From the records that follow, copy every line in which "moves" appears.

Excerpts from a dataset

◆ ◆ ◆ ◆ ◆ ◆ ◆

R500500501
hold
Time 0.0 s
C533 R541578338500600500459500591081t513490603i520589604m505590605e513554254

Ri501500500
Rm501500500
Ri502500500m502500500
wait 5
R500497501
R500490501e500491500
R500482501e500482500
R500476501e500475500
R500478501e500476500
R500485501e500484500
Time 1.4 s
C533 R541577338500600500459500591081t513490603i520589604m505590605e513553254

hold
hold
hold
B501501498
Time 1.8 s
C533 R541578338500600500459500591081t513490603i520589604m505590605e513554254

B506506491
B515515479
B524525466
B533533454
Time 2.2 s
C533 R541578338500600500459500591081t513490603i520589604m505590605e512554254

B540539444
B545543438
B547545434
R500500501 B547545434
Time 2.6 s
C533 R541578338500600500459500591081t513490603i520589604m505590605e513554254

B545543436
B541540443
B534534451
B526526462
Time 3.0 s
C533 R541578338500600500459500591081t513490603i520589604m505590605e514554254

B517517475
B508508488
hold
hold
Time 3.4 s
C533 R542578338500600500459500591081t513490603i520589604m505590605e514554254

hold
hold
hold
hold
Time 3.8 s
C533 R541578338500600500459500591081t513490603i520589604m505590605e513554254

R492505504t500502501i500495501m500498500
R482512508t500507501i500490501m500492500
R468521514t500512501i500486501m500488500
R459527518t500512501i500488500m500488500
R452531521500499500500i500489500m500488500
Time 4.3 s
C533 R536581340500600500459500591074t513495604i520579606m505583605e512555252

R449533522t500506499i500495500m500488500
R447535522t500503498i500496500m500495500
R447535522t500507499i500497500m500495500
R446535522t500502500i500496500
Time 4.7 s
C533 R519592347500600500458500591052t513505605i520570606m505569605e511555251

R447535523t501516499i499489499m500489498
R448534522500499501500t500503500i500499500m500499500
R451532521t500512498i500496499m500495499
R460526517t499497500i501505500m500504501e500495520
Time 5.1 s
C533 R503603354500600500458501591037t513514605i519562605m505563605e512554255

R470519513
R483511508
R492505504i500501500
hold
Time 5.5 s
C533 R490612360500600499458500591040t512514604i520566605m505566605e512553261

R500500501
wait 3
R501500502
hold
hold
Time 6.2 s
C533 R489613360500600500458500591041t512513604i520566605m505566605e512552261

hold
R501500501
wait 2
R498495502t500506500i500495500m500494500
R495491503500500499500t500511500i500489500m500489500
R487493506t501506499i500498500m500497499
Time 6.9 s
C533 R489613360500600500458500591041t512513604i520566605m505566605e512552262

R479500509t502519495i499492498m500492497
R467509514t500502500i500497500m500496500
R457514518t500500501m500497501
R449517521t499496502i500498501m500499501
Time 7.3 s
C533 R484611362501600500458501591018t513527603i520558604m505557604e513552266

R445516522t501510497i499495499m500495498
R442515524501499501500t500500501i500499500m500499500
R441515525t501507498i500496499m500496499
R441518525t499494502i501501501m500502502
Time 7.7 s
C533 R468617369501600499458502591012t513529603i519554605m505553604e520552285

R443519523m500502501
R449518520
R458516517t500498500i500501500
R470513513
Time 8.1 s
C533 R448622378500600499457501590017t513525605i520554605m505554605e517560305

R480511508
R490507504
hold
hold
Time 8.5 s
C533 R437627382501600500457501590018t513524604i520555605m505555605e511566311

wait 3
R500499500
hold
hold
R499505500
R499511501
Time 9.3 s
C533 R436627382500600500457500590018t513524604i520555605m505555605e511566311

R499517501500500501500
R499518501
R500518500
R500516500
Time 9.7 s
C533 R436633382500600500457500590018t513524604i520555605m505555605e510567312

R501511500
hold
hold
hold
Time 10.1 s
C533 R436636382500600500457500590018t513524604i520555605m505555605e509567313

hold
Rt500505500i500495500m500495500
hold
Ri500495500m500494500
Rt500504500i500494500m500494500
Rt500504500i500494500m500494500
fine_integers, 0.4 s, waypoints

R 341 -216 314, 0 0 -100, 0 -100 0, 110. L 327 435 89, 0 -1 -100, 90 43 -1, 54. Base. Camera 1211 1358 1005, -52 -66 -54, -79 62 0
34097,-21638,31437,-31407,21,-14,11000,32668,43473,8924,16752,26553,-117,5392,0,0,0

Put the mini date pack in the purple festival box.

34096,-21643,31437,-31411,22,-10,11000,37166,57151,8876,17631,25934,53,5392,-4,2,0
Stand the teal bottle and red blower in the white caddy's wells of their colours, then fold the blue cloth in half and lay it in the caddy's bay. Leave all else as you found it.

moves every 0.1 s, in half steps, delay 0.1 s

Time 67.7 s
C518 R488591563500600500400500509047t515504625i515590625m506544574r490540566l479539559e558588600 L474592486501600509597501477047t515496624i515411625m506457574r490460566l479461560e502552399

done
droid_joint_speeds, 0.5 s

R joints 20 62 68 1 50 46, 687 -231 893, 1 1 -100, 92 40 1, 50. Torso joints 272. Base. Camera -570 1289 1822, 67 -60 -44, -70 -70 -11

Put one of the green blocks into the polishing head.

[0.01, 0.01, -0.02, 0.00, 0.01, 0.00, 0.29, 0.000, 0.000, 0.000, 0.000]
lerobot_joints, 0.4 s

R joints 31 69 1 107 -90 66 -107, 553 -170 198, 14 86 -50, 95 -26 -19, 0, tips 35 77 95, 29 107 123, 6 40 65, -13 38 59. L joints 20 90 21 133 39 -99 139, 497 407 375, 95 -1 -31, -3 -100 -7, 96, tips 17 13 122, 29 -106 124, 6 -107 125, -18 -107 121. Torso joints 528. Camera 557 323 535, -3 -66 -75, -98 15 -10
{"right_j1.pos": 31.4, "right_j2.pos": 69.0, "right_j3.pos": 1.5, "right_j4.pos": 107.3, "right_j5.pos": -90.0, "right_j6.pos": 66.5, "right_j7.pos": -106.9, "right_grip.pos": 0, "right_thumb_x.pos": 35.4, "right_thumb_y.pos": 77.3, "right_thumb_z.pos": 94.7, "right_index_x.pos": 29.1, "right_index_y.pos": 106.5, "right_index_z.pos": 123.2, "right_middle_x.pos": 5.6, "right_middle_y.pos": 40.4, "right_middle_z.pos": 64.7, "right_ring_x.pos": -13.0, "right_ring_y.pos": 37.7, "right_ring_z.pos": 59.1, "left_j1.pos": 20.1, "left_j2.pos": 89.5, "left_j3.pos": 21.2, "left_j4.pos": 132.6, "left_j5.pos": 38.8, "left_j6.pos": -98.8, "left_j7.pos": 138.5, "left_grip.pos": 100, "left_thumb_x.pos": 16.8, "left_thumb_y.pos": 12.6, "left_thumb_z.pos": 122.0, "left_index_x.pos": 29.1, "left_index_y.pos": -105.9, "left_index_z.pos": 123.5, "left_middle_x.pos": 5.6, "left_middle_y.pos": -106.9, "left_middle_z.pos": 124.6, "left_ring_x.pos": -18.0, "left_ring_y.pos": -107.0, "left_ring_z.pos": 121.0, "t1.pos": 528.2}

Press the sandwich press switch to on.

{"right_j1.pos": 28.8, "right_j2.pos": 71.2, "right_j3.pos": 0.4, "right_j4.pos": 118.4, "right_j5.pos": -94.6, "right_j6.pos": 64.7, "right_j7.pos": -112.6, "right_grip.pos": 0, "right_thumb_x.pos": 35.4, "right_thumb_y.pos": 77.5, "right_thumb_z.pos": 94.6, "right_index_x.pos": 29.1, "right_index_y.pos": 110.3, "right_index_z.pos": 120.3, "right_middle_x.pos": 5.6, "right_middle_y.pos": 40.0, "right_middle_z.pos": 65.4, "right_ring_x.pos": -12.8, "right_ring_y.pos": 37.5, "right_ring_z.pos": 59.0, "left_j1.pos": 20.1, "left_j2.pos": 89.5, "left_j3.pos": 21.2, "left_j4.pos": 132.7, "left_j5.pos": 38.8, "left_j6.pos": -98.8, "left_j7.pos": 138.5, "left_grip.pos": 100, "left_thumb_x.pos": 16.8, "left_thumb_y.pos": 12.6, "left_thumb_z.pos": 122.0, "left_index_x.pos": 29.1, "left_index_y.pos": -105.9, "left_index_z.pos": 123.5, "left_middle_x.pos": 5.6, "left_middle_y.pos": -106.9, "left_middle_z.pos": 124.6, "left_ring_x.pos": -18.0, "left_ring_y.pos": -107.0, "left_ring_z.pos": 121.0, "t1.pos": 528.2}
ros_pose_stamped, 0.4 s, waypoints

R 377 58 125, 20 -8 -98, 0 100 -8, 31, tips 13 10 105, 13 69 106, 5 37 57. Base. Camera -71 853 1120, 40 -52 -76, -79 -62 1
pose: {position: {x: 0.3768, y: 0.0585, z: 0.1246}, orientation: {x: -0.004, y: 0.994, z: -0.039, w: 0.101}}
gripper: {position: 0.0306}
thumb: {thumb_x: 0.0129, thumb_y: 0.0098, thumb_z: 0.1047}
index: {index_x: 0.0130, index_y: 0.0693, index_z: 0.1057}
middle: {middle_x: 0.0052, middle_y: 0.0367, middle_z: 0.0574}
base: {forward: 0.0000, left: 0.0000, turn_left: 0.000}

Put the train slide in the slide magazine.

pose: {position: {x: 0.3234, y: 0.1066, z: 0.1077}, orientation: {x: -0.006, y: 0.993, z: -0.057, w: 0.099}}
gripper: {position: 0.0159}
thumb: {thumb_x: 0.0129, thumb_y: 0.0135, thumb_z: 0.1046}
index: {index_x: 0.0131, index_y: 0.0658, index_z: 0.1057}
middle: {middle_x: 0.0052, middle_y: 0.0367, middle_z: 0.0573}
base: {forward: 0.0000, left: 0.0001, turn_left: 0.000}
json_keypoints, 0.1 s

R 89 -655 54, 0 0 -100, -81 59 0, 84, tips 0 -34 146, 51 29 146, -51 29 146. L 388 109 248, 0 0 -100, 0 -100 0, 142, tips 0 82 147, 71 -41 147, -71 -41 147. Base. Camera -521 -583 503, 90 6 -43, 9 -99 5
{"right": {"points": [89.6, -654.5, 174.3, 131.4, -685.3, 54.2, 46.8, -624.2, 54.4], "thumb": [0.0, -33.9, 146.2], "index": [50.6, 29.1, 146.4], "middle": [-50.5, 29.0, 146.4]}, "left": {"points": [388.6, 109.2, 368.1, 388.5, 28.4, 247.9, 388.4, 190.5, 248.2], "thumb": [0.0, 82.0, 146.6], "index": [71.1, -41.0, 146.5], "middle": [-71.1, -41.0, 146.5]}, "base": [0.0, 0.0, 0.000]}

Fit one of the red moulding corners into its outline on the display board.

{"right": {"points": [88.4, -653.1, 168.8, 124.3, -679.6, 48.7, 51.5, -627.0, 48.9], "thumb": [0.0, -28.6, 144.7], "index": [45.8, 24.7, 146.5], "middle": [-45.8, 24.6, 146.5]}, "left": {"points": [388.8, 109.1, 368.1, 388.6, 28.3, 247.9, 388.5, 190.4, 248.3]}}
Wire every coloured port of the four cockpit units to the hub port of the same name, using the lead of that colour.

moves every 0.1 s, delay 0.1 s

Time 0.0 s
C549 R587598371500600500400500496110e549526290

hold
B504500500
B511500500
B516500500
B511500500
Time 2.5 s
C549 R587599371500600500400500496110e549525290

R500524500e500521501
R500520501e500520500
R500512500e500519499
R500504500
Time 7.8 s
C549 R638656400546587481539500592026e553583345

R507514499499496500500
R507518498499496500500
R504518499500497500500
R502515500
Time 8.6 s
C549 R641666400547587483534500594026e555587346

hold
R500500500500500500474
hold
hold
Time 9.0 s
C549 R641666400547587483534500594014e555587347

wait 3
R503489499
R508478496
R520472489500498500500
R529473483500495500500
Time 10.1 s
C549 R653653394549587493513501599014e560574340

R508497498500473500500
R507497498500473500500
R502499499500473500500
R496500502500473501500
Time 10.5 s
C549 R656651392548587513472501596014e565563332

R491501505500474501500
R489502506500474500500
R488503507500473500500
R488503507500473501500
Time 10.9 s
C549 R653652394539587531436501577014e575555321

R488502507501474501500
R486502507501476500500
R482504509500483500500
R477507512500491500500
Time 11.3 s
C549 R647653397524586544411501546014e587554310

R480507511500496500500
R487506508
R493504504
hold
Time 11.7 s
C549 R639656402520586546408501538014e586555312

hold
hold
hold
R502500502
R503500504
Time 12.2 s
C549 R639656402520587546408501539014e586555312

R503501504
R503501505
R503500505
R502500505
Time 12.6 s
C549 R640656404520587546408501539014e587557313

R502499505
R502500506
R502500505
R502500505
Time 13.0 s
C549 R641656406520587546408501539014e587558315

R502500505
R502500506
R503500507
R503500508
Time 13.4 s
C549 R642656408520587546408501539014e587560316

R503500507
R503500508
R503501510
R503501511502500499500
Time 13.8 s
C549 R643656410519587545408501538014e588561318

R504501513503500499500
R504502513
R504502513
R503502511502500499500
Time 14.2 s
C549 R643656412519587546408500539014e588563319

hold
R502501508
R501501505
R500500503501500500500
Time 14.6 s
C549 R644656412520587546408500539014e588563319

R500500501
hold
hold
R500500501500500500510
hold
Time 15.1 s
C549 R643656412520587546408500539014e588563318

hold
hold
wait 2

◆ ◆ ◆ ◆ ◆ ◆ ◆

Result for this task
moves every 0.1 s, in half steps, delay 0.1 s
moves every 0.1 s, delay 0.1 s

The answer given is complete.